Choosing the wrong restart mode.Marking a worker as :permanent when it runs a one‑off task leads to endless restarts. Use :temporary for short‑lived jobs.
Over‑using :one_for_all.This strategy can cause a cascade of restarts when only one worker truly misbehaved. Prefer :one_for_one unless strong coupling exists.
Neglecting graceful shutdown.If a worker holds external resources (e.g., a TCP socket) and you don’t set :shutdown, the supervisor may kill it abruptly, leaving the resource in an undefined state.
Relying on spawn_link instead of OTP‑compliant processes.Plain spawn_link processes aren’t OTP‑compliant, so they miss out on built‑in crash reporting and supervision hooks. Prefer GenServer.start_link/3, Task.start_link/1, etc.

Best‑Practice Checklist

Every long‑running process should be started via a supervisor.
Use Registry for name‑based lookups; never store PIDs in static structures.
Pick the most restrictive restart strategy that still supports your system’s semantics.
Mark “fire‑and‑forget” jobs as :temporary to avoid unnecessary restarts.
Define a sensible :shutdown timeout for stateful workers that need to persist data.
Prefer DynamicSupervisor for collections of workers whose cardinality is unknown at compile time.

Summary

Supervision trees give you fine‑grained control over how failures ripple through a system.

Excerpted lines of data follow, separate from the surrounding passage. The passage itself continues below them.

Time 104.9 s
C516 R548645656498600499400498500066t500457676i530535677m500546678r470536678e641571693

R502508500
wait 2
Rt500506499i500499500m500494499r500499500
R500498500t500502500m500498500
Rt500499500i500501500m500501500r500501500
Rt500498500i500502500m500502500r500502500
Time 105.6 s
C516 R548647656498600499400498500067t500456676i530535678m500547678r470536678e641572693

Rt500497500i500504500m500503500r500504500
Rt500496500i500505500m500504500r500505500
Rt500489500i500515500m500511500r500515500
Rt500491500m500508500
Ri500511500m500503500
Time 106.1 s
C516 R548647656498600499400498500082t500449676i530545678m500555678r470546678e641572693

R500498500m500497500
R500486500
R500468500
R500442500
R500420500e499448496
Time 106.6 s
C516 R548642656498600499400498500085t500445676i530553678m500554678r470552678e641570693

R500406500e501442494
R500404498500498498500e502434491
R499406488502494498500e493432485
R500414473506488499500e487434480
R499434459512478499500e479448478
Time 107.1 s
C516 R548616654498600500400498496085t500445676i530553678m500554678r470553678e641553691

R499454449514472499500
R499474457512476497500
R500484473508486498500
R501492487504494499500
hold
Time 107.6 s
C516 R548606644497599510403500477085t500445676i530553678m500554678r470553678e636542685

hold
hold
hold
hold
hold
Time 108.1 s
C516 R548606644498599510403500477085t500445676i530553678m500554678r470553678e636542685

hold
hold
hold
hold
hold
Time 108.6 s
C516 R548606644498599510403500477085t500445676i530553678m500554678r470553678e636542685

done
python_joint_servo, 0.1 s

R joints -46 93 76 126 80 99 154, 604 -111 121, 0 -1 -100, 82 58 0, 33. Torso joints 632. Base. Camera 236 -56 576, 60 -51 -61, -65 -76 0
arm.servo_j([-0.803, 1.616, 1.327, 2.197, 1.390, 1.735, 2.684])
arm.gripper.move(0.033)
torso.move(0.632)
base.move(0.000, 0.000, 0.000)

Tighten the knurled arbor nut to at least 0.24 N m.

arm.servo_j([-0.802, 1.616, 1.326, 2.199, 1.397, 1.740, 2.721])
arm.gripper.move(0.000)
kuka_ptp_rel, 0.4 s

By combining:

Explicit :type definitions in child specs,
Appropriate restart strategies (:one_for_one, :one_for_all, :rest_for_one),
Restart modes (:permanent, :transient, :temporary),
The Registry for dynamic name‑to‑PID resolution,
And DynamicSupervisor for on‑demand worker creation,

you can construct an Elixir application where errors are isolated, resources are cleaned up, and the entire system can be gracefully started or stopped with a single call.

Remember: let processes crash when they encounter unexpected conditions, and let the supervisor hierarchy take care of recovery. When you need to handle a known error, do it explicitly in the process’s callbacks. With these patterns in place, your concurrent applications will become both resilient and easier to reason about.